Poll: Boomers unsettled about Medicare. As baby boomer generation begins to qualify for Medicare, many of them fear that they won’t be able to rely on the federally-funded health insurance plan through their golden years. A new Associated Press-GfK poll finds that 43 percent of Americans born between 1946 and 1964 say they don’t expect to be able to depend on Medicare forever, while 20 percent think their Medicare is secure. The rest have mixed feelings about the government-run health plan, reports The Washington Post.
Spinal cord repair, an update: Scientists have produced a steady stream of promising discoveries–treatments that promote nerve growth in the laboratory dish and animals, even some reports of paralyzed rodents regaining motor function. So why are people with spinal cord injury (SCI) still without therapies that repair their nerve damage? Children’s Hospital Boston’s Vector Blog rounds up the current state of science on SCI treatment.
A Health IT wish list for 2011: Healthcare blogger and consultant David Williams went to Twitter to ask for help on what will happen in healthcare in 2011. What he essentially got comprises a wish list for Health IT. Williams wrote up the predictions in his Health Business Blog.
Why bad doctors stay doctors. ReportingOnHealth completed a yearlong, nationwide tour reviewing medical boards and doctors’ disciplinary files. Eighty-two percent of the 51 doctors they highlighted in their Doctors Behaving Badly series are still practicing (and when they say behaving badly, they mean injuring or killing 290 patients).
How do states contribute to keeping bad doctors in play? NPR summed up their findings this way:
- States tend to set age limits on the people who can be seen by doctors who’ve shown a tendency to molest patients. A more prudent course, he says, would be to ban these doctors from seeing patients altogether or to require a chaperone for all.
- Many states push problem doctors into areas where patients are particularly vulnerable, such asprisons and poor neighorhoods.
- Medical boards are slow to act even when doctors have already been in trouble with the law, including the Drug Enforcement Agency.
FDA’s limits on mobile health devices? Tough questions from the mHealth Regulatory Coalition’s 60-page whitepaper: “Is a software app stored on a mobile phone regulated as a medical device if it asks the patient questions and transmits the patient’s answers to a health care provider? Does the Food & Drug Administration plan to regulate decision support software residing on a physician’s mobile phone that offers a preliminary analysis of data received from the patient? Would software that sends a doctor an alert based on changes in a consumer’s weight require prior clearance from the FDA?” (Read the executive summary)
Life science stocks: 2010 winners and losers. The winners: CardioVascular Systems, Exact Scientific, Exelixis and NeoGen. The losers: Celera, Cephalon and Gilead.
Doryx, FORTESTA FDA approvals. Endo Pharmaceuticals new topical to help men with low testosterone received FDA approval, as did IMPAX Laboratories’ generic version of Doryx, Warner Chilcott’s acne drug.
Nurses v. Doctors. “Nurses are warm, whereas doctors are cool.

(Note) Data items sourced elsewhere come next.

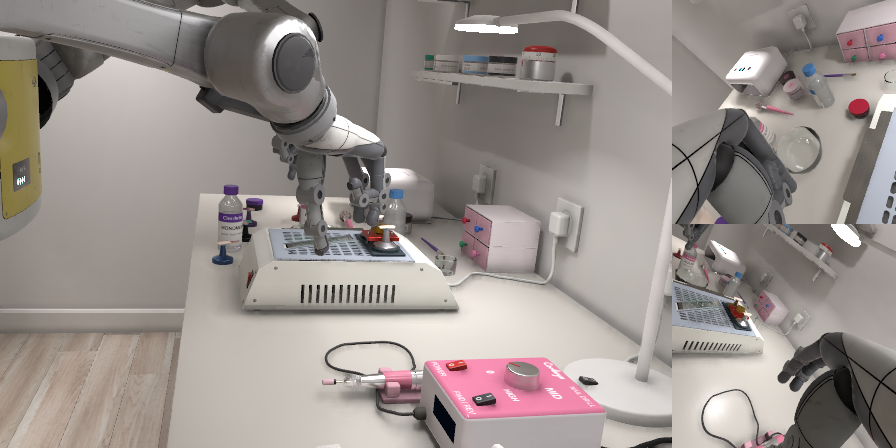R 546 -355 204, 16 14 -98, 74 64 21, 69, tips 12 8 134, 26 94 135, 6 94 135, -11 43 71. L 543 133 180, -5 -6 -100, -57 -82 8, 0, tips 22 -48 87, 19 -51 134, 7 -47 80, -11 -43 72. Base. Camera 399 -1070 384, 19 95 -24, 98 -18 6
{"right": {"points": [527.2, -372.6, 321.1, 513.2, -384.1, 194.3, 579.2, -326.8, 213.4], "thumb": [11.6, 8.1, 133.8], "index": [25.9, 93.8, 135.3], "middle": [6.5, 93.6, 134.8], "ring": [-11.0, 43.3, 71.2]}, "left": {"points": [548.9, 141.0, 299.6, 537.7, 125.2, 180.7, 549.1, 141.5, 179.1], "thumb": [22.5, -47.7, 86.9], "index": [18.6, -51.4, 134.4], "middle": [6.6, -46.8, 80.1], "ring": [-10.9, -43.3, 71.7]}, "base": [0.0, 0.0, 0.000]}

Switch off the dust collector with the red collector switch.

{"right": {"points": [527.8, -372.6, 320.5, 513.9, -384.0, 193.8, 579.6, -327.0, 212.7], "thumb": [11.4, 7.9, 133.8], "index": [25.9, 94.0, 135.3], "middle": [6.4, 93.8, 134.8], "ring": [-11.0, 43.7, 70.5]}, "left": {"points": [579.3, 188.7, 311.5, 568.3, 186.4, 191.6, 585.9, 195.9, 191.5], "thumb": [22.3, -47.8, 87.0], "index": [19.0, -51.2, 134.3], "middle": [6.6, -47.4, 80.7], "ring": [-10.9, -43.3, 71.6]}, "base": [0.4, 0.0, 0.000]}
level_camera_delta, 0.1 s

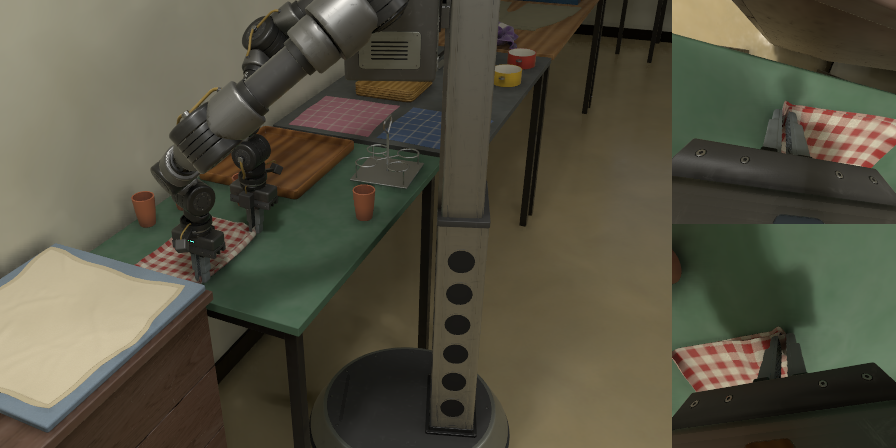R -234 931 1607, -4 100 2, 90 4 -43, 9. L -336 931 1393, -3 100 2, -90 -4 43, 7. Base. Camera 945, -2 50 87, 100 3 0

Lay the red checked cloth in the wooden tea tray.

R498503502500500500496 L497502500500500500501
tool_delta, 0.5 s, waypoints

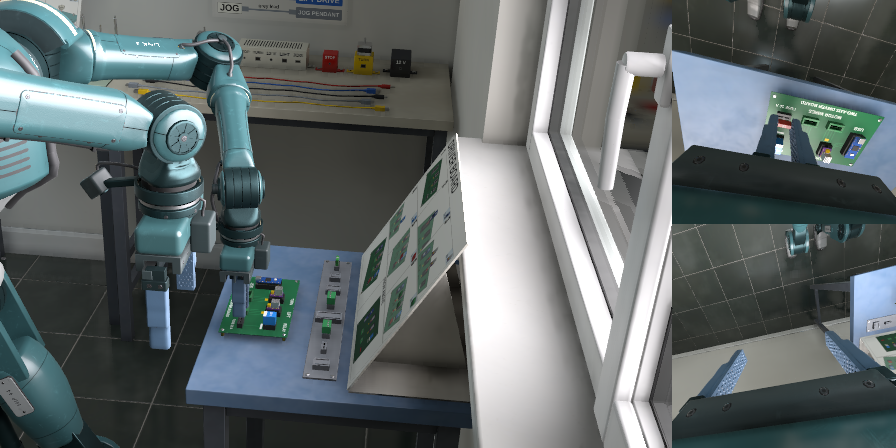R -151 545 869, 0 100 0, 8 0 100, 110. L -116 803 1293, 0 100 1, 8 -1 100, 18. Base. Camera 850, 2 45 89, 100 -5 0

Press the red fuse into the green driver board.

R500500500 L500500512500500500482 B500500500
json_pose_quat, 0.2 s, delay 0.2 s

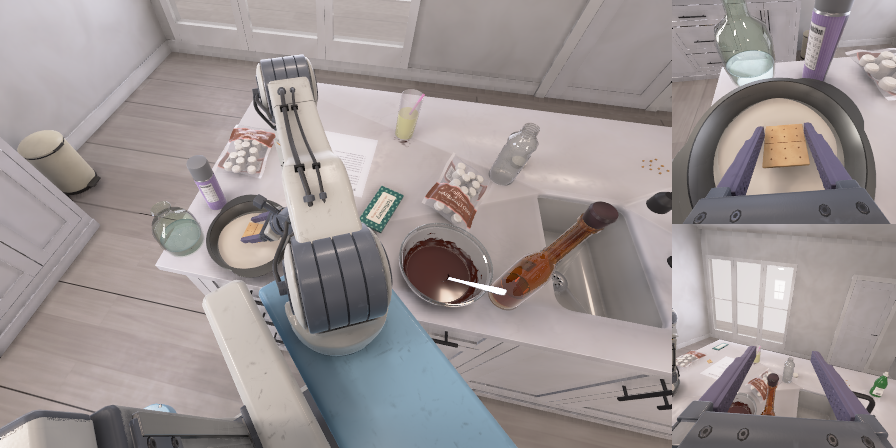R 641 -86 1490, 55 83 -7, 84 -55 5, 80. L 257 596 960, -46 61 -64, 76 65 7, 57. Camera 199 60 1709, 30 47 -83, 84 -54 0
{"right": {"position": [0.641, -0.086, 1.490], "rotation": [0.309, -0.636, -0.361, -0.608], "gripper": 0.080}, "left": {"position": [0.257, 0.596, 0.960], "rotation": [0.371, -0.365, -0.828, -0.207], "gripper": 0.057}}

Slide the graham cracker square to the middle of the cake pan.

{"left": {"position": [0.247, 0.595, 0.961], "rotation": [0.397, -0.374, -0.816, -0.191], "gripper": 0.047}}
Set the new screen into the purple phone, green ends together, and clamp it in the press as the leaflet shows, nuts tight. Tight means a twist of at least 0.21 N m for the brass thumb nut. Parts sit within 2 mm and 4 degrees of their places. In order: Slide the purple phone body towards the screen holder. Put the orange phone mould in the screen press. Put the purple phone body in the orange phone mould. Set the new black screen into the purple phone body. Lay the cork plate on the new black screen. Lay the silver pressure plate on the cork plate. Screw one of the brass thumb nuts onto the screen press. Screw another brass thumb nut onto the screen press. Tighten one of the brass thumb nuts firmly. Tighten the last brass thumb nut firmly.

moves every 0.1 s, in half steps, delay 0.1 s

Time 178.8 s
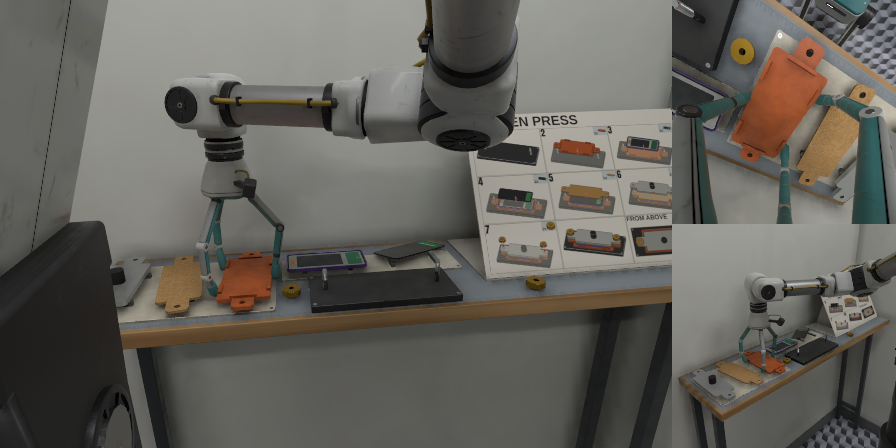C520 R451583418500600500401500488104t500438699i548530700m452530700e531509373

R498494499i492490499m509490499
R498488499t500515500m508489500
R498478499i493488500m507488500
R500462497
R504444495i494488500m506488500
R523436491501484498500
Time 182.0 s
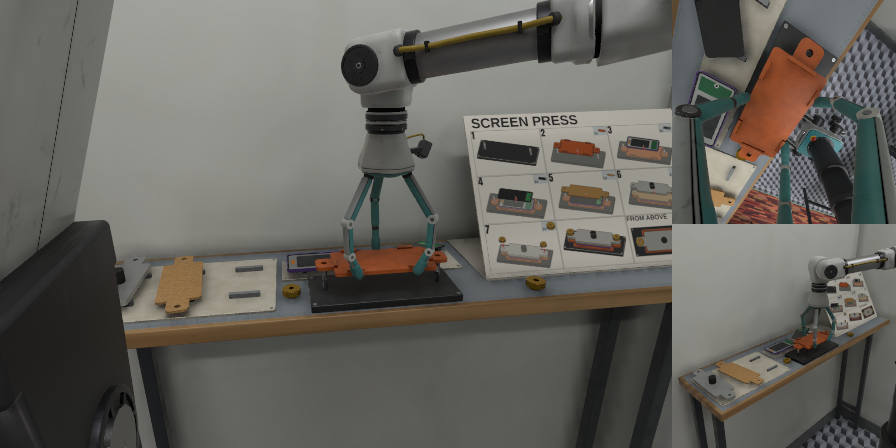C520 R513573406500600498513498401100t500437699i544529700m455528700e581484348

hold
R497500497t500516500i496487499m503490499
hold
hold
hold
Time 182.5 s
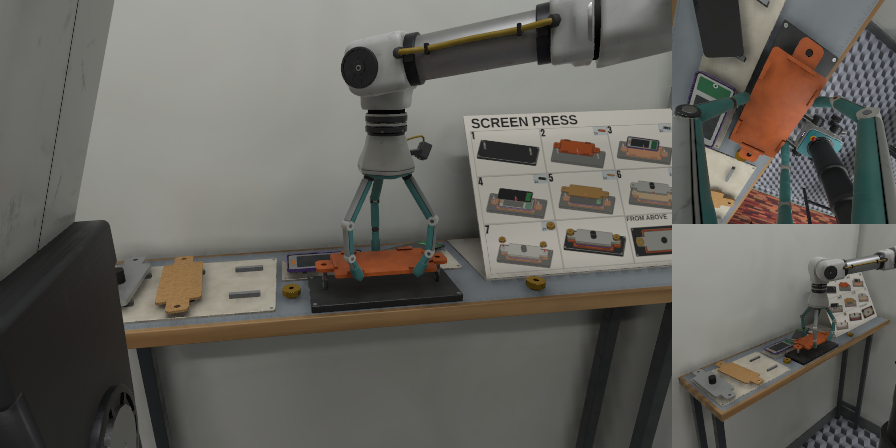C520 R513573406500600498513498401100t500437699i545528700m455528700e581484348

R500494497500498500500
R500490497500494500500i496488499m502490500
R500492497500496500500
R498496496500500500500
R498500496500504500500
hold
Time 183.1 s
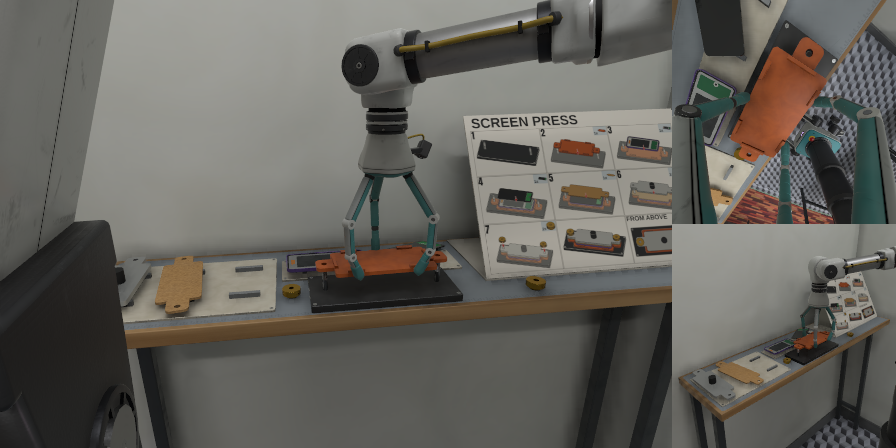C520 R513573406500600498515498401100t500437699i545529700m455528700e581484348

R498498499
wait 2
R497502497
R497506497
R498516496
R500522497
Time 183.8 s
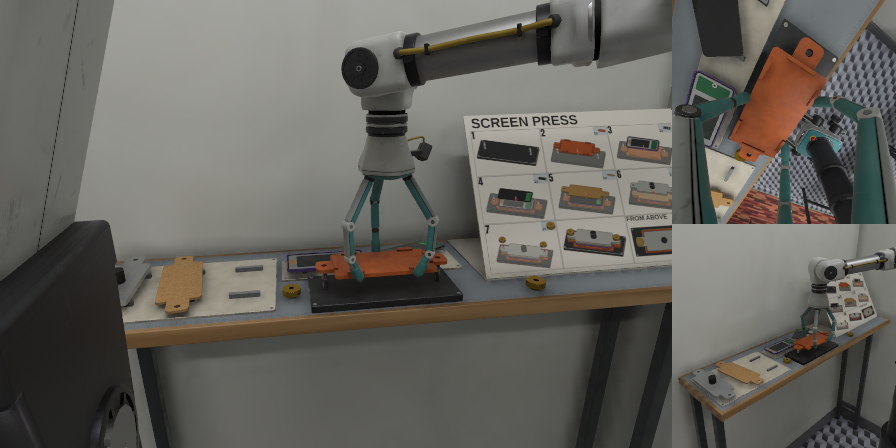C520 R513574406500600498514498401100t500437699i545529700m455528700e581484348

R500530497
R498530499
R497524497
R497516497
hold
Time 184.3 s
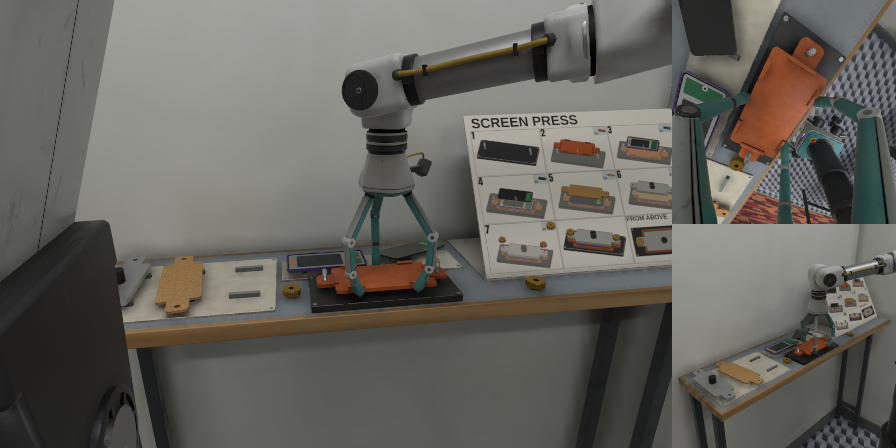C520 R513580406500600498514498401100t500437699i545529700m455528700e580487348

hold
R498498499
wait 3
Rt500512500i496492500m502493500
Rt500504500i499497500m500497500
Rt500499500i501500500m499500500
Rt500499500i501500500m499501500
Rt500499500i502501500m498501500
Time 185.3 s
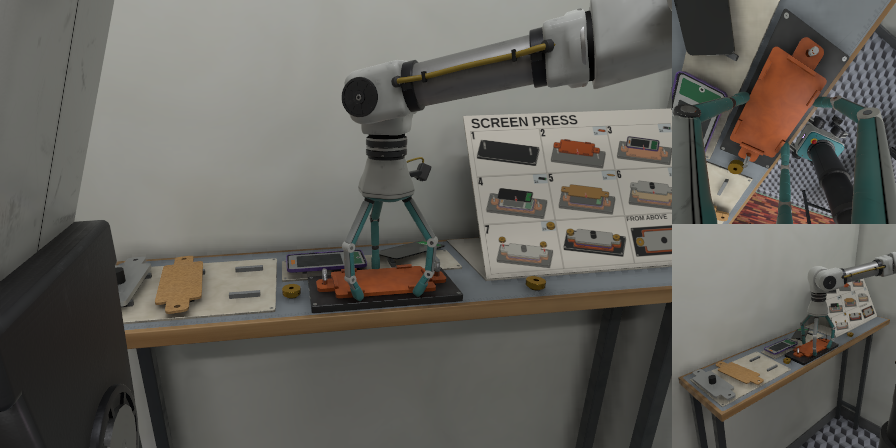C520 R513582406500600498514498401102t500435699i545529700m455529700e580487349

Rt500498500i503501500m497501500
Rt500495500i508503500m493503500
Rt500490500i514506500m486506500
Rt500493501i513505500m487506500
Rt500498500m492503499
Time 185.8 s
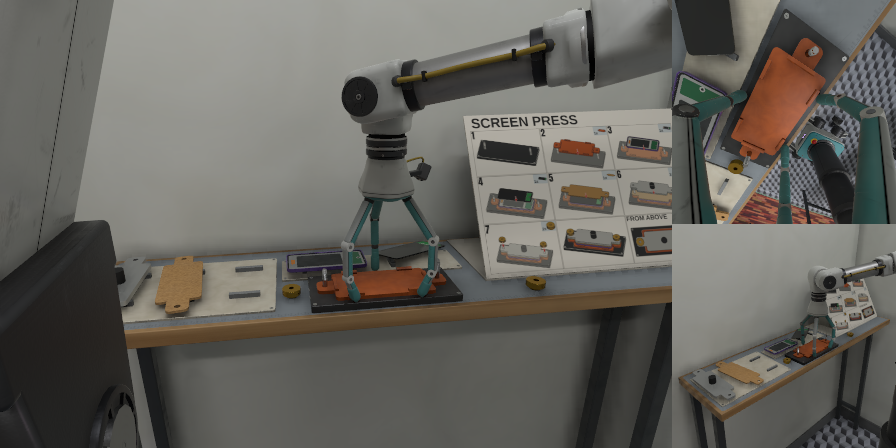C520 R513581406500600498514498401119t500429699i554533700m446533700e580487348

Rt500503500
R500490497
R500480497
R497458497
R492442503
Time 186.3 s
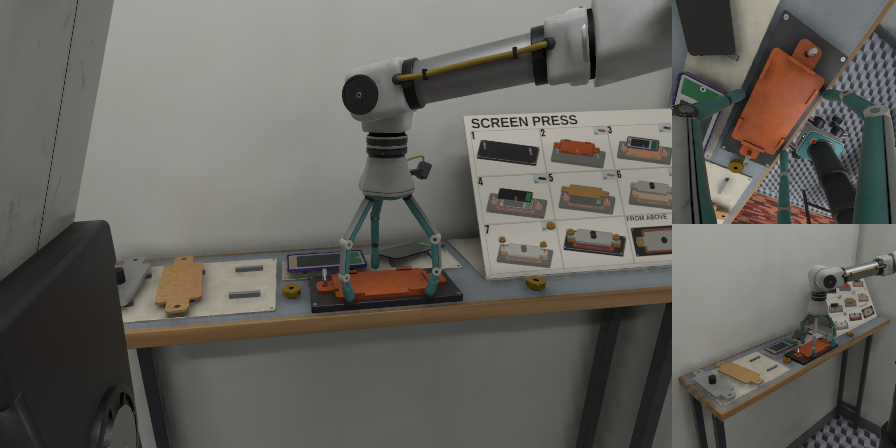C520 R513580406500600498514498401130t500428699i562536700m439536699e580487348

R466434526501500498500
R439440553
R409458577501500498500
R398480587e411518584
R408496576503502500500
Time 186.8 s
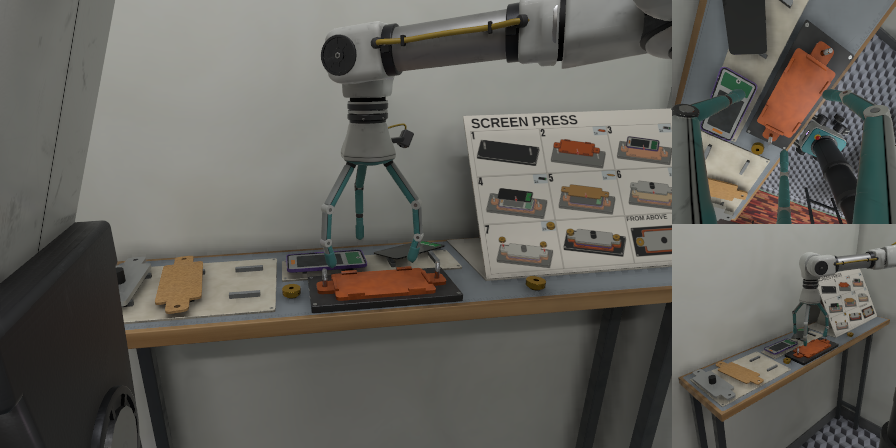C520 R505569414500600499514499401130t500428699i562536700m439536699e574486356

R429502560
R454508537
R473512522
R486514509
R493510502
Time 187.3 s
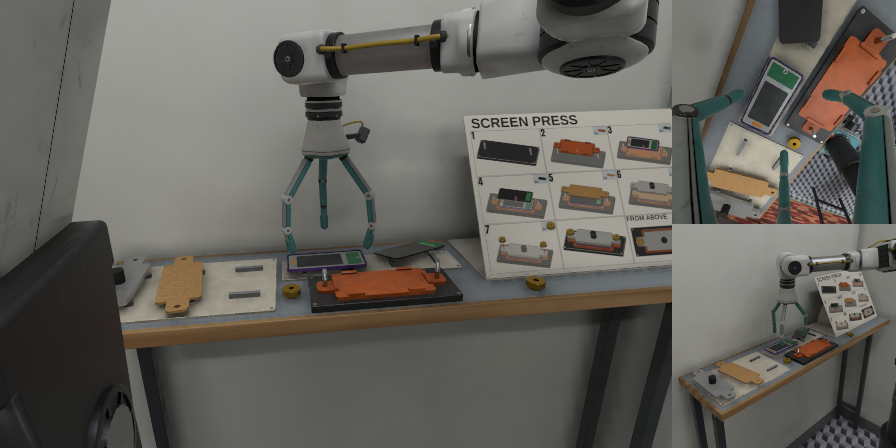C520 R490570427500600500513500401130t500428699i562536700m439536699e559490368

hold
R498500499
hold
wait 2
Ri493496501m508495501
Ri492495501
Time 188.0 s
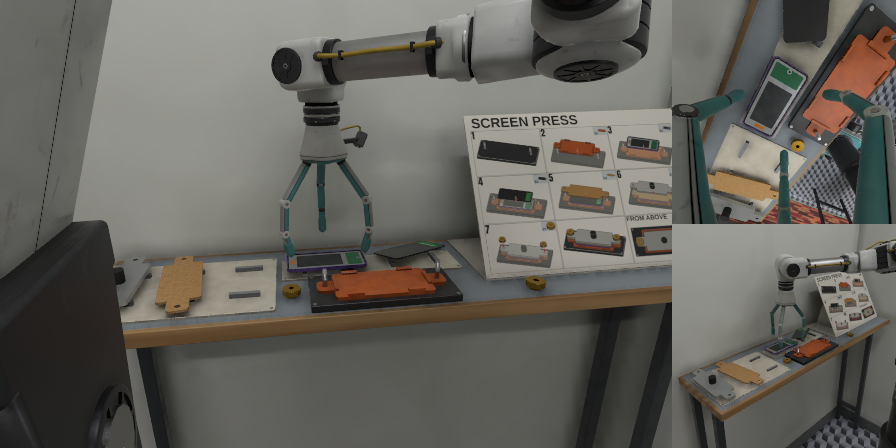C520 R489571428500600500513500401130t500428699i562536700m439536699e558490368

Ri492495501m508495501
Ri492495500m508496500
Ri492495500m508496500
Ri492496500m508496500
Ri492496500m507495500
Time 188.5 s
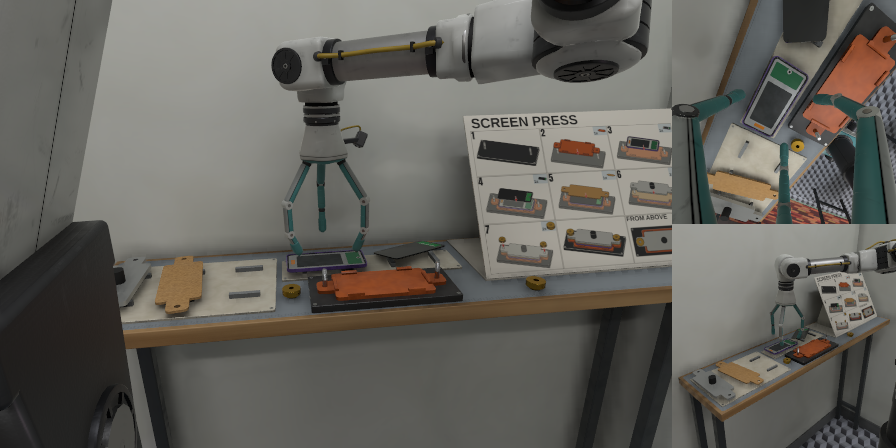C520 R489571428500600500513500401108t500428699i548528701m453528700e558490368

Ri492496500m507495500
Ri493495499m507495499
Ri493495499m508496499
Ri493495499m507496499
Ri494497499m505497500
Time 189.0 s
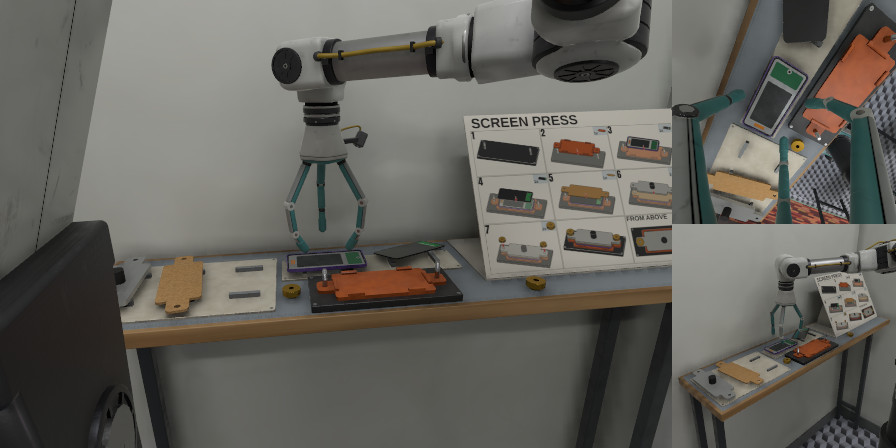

Nurses act like real people; doctors often act like aristocrats. Nurses look you in the eye; doctors stare slightly above and to the right of your shoulder.” (From a New York Times article called, In Praise of Nurses)
Dealflow and more. Central Illinois medical investor Open Prairie caps its second fund at $30 million; China’s Kangmei Pharmaceutical will raise up to $529 million by selling new shares to existing shareholders; Provectus Pharmaceuticals, which makes oncology and dermatology drugs, has raised $1 million; Canada’s CardioComm Solutions, which digitally manages electrocardiograms, raised $300,000.
Material from MedCity News was used in this report.